Director Ben Wheatley’s long-time cinematographer Laurie Rose observes the action, rather as Laing’s character does. It all looks faithful to a retro-futuristic 1970s, but there are some arresting visual flourishes, including dream-like scenes of Hiddleston dancing in slow motion (something for the girls, no doubt), a dramatic suicide leap from a balcony, a ghoulish close-up of skin being peeled from a human skull and kaleidoscopic effects for key scenes.
Hiddleston embodies stoic, calculating detachment well (knowingly cast, as he himself is middle-class elevated to Eton\Cambridge poshness) and Luke Evans, becoming increasingly grim as he gets into his stride and lets rip with some venomous histrionics. Clint Mansell provides a Moog-enhanced score suggestive of the 70s and of classical music, and Portishead contribute a fabulous, eerie cover of the Abba song ‘S.O.S’.
High-Rise the movie emerges in an era of an unprecedented gap between rich and poor and when overpriced London apartments may be perceived as ammunition in an ongoing class war. Surely now Ballard’s vision should seem to be particularly resonant? However, screenwriter Amy Jump and director Ben Wheatley seem less concerned with the message than with the madness. There isn’t much effort made to clarify the divisions between the social standing inherent in the levels of the building and the class barriers which confine neighbours to associating with those in their same ‘floor group’. The film version of High-Rise doesn’t so much have a plot as an amplification of the tone and atmosphere of order unravelling into chaos and surreal violence.
Ballard spends a good deal of his novel detailing how the tower block’s caste system works and explaining the way the amenities favour the wealthy. Wheatley and Jump have turned the lucid, pithy architecture of Ballard's book into a rather disjointed and sprawling movie which suffers from a lack of foundation and focus. They make some token political points, underlining the irony of the Architect’s ambition to create a social experiment with a speech about the merits of free-market capitalism from the then future Prime Minister, Margaret Thatcher.
In 1995, author J.G. Ballard told Sci-Fi Universe - “I think the future will be boredom interrupted by totally unpredictable periods of volatility…What I predict are these outbreaks of psychopathy…and they may provide a necessary role, a little roughage in the social system,”.

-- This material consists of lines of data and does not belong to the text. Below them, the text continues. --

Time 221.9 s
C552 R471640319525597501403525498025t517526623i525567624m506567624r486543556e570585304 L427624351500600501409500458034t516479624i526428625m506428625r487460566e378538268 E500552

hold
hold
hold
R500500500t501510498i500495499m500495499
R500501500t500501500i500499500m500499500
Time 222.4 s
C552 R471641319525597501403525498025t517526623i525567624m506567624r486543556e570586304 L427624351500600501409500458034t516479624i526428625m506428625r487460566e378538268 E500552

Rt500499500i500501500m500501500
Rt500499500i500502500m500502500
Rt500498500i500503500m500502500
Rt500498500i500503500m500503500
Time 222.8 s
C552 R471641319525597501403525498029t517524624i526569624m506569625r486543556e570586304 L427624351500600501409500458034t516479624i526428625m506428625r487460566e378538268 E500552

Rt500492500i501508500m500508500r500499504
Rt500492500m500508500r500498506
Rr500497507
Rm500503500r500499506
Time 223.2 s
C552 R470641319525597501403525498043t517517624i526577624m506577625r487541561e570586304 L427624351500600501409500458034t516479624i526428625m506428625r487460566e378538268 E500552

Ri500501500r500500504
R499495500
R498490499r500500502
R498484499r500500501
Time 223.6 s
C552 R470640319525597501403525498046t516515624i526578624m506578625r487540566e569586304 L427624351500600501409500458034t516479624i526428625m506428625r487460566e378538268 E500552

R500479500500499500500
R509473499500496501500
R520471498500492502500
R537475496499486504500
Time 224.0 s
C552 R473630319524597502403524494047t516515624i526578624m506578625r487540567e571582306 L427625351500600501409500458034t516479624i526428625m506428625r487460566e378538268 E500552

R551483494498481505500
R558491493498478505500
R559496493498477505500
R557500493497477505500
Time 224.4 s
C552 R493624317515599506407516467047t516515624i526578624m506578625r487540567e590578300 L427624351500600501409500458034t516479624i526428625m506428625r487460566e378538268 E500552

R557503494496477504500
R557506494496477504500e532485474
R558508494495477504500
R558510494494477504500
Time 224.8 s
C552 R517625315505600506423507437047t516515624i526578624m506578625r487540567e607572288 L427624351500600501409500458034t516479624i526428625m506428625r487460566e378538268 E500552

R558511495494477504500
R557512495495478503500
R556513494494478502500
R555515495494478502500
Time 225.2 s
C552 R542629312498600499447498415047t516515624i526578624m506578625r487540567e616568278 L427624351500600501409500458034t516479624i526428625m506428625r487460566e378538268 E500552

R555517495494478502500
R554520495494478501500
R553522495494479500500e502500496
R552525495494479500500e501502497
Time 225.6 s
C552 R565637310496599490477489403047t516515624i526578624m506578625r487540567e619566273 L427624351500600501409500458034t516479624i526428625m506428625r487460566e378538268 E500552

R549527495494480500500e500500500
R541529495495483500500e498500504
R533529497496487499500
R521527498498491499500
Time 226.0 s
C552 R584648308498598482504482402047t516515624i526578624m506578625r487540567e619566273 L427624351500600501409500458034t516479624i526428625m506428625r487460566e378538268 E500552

Ballard’s High-Rise was never entirely an architectural allegory for the inequalities of the British class system. Ballard was also intrigued by the aspirations and thinly-veiled psychosis of the professional middle-classes, as represented by cold-fish Laing, and their lurking tendency in times of social crisis, to turn on each other as much as on the upper classes.
The brutalism of the High-Rise building is reflected in the brutality of the inmates, recalling a type of ‘Lord of the Flies’ savagery. But the social breakdown and ensuing mayhem depicted in the movie doesn’t resemble a revolution so much as full-on anarchy brought on by an overweening and perverse weirdness.
Copyright R.H. Zelen – ©RenZelen 2015 All rights reserved.
Image - BFI.
Image - BFI.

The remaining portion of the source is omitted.